That attitude is always there in the background, blankly, and it doesn't take much to bring it out. Sometimes it comes out in reverse though:
Every time a Tory says that people shouldn't have kids if they can't afford them, it reminds me that in their belief system no one ever has kids and then loses their job subsequently.
Of course, if you spend your whole life living off the public purse, as all high-ranking Tories do, then job insecurity is never much of an issue (except maybe for people like Andrew Mitchell - fair play to him, he does seem to have been misrepresented by the cops, but it was instructive how
few friends he had in high places when the public mood turned against him). Got to hand it to the Tories. They are highly efficient when it comes to backstabbing and getting rid of their old pals, if not in any other area. The left is also guilty of similar silliness, though, except that they take years to get round to it.

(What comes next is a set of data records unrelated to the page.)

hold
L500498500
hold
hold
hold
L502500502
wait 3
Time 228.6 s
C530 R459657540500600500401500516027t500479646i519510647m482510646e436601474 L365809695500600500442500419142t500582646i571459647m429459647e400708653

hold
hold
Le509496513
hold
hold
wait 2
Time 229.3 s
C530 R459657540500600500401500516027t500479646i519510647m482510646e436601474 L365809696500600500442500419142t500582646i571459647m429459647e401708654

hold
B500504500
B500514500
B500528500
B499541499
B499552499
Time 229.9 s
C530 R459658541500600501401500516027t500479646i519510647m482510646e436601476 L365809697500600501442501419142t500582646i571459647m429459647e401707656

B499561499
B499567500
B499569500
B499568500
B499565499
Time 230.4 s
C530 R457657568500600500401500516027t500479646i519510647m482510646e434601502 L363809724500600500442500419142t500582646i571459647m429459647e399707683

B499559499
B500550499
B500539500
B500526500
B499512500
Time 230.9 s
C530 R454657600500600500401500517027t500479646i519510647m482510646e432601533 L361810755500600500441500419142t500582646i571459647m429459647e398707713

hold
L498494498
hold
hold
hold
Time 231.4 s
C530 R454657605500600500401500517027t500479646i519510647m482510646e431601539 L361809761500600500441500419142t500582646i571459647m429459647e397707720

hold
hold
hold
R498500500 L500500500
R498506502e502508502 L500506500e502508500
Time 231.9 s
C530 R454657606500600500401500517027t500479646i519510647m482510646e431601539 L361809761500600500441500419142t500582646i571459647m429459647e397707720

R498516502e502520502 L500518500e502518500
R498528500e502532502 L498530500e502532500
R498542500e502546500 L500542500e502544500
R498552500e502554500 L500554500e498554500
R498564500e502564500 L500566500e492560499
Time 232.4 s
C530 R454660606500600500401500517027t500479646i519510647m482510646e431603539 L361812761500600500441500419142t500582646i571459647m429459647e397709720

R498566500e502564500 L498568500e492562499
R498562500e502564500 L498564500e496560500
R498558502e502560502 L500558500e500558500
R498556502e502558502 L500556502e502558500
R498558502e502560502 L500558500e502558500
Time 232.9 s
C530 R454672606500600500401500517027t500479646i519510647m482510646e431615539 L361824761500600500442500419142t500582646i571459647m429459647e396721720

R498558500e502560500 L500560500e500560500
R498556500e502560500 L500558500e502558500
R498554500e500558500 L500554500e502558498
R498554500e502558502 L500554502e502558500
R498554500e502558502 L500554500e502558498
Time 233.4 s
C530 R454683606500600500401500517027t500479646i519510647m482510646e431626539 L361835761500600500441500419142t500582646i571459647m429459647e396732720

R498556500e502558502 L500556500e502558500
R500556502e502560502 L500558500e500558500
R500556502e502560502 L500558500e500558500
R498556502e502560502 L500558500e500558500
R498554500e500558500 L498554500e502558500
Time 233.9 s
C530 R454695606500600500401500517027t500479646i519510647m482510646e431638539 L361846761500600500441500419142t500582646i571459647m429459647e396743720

When the Tories were mulling over the idea of using the child-killing benefits claimant Mick Philpott as an exemplar of the failings of the welfare state, I was almost tempted to wish they would go through with it in full.
In counterpoint, I could've said that Sir Jimmy Savile OBE was a fine example of a self-made man and entrepreneur who worked his way up from nothing via his individual talent to become a BBC stalwart, an adviser to the Palace, and an annual guest of the Prime Minister. Pulled himself up by the bootstraps, so he did. Aren't those Conservative values in action?
But they dropped the Philpott thing after realising how dumb it was. They are yet to realise how dumb the rest of their ideas are.
It's probably time for an inventory of what's been or is currently being privatised/sold:
Roads (up for auction)
Railways (sold!)
Schools (up for auction)
Hospitals (up for auction)
Police (up for auction)
Forensics (sold!)
Prisons (partially sold, a bit!)
Job Centres (arguable)
Mines (sold!)
Power Stations (sold!)
Houses (sold... mixed feelings on that one)
Military logistics, and R+D (sold, to a former head of the CIA!)
The channel tunnel (dunno)
Care homes (sold!)
Benefit offices (dunno)
Airlines (sold!)
Airports (sold!)
Sea ports (sold!)
Water (sold, except in Scotland)
Gas (sold!)
Telephones (sold!)
The post (sold!)
The buses (sold!)
The forests (sold!)
The rivers and reservoirs (sold!)
The steel industry (sold!)
The ship building industry (sold!)
The oil industry (sold!)
The rest of industry (sold!)
The NHS (some sold, some still up for auction)
The Tories did not do all of this, and New Labour laid the groundwork for the currently ongoing privatizations, but it's quite a list, innit?
Innit funny how before a thing gets sold, there is hugely increased media attention on it's failings (like with the NHS currently) but there is remarkably little rise in complaints by actual users of the service?
Then, after it gets sold, the media attention on it's failings dies off, while the complaints from actual users rise?
In't that
strange? The NHS in England and Wales will become increasingly shite, and will be increasingly stigmatised in the UK media for being shite, until it is (sold!), at which point they will not report so much on it's failings anymore. At least for a few years. Then we'll all be hearing about it again like it was Network Rail in the nineties.
Always the same.
"The universe is 40 billion light years across and every inch of it would kill you if you went there. That is the position of the universe with regard to human life."